Over a career spanning more than five decades, he has performed over 2,000 avadhanams in India and abroad and authored numerous works in Sanskrit and Telugu.

==Early life and education==
Madugula Nagaphani Sarma was born on 8 June 1959 in Kadavakollu village in Anantapur district, Andhra Pradesh, into a family of Vedic scholars.
He was introduced to Sanskrit, Telugu literature and Vedic studies at an early age and performed his first avadhanam at the age of fourteen, gaining recognition as one of the youngest avadhānis in India.

He pursued higher education in Sanskrit and classical literature, obtaining Sahitya Shiromani from Sri Venkateswara University, Tirupati, followed by postgraduate studies and a doctorate (Ph.D.) in Sanskrit from Rashtriya Sanskrit Vidyapeeth.

==Career==
===Avadhanam===
Avadhanam is a demanding literary performance art requiring simultaneous poetic composition, mastery of prosody, memory, logic and improvisation. Sarma played a significant role in revitalising the tradition by presenting avadhanams beyond conventional scholarly settings and introducing them to wider audiences across India and internationally.

He has performed more than 2,000 avadhanams and conducted rare large-scale performances such as Sahasravadhanam and Dwi-Sahasravadhanam, involving over a thousand scholars simultaneously, in both Sanskrit and Telugu.

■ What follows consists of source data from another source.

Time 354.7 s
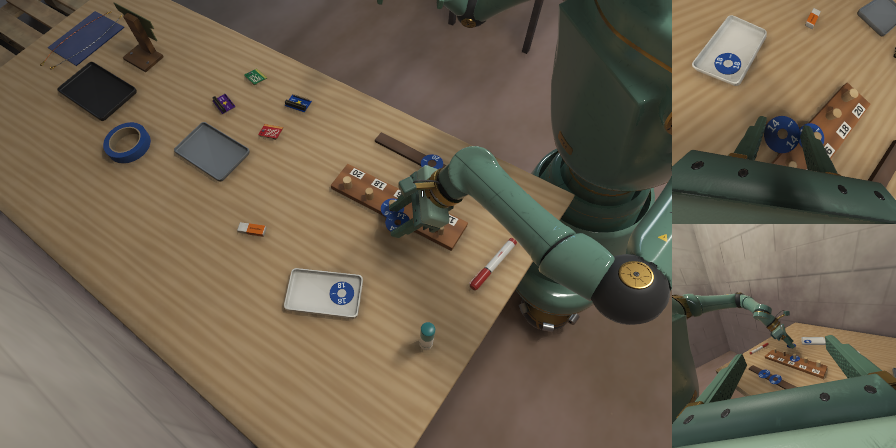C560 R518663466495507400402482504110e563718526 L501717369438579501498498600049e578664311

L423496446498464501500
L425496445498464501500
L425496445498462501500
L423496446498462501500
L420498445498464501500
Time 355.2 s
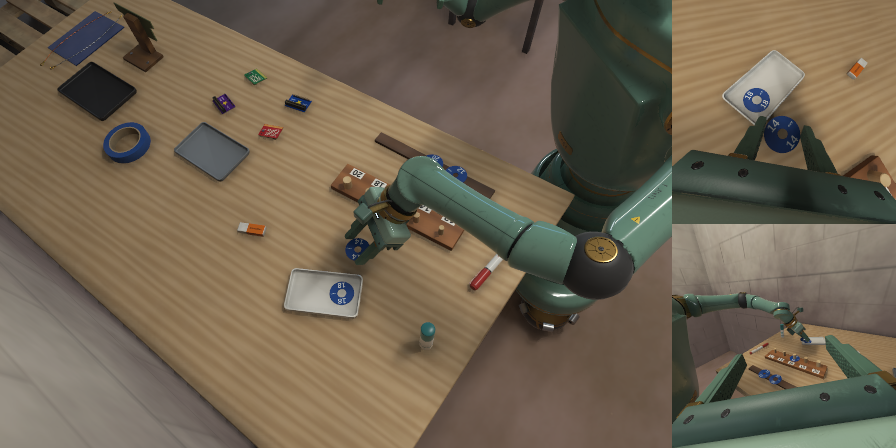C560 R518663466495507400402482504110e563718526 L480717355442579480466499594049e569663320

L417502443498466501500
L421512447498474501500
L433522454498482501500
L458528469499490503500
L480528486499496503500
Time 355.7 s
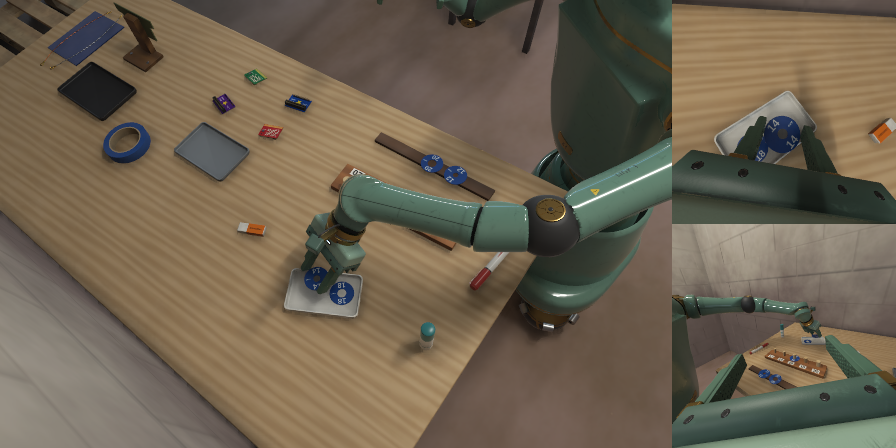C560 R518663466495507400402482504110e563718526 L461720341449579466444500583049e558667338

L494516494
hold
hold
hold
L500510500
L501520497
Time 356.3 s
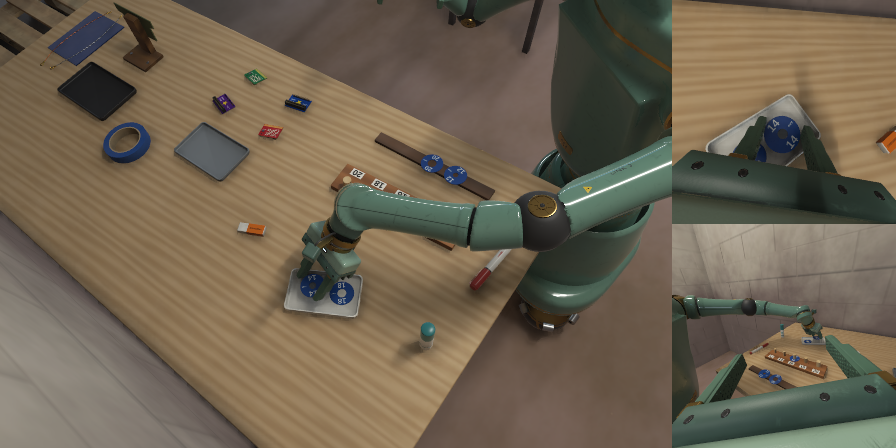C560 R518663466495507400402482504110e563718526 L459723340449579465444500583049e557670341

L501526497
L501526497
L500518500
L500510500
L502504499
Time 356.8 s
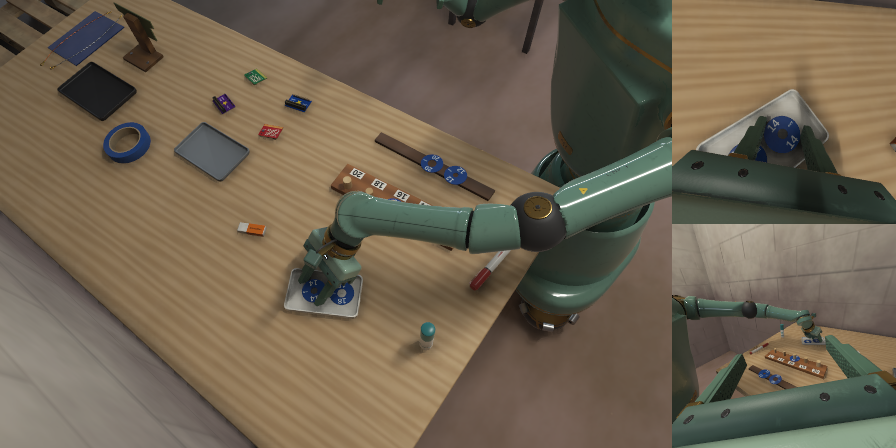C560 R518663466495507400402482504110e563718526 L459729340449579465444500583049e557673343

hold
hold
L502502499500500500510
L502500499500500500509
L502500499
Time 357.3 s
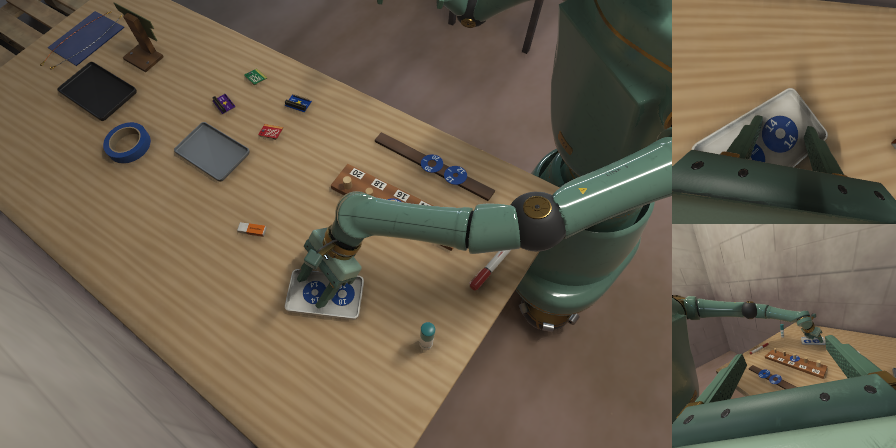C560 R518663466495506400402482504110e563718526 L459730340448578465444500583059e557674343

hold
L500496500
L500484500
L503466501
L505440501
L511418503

===Literary works and teaching===
Sarma has authored more than forty books and composed tens of thousands of poems, devotional songs and verses in Sanskrit and Telugu. His works span poetry, philosophy, devotional literature and cultural commentary, including the Sanskrit mahākāvya Vishwabharatam.

He has delivered extensive lectures and discourses on Sanātana Dharma, Indian philosophy and classical literature and has mentored students in Sanskrit and avadhanam traditions.

===Institutions and service===
Sarma founded the Avadhana Saraswathi Peetham, an institution dedicated to the preservation and promotion of avadhanam and classical learning.
The Peetham functions as a cultural and educational centre conducting workshops, performances and research activities.

==Awards and honours==
In 2025, Madugula Nagaphani Sarma was conferred the Padma Shri by the Government of India for his contribution to literature and education, particularly for reviving the art of avadhanam.

==Legacy==
Sarma is regarded as a leading contemporary figure in avadhanam and is credited with inspiring renewed interest in the tradition among younger generations, contributing to the preservation of India’s intangible literary heritage.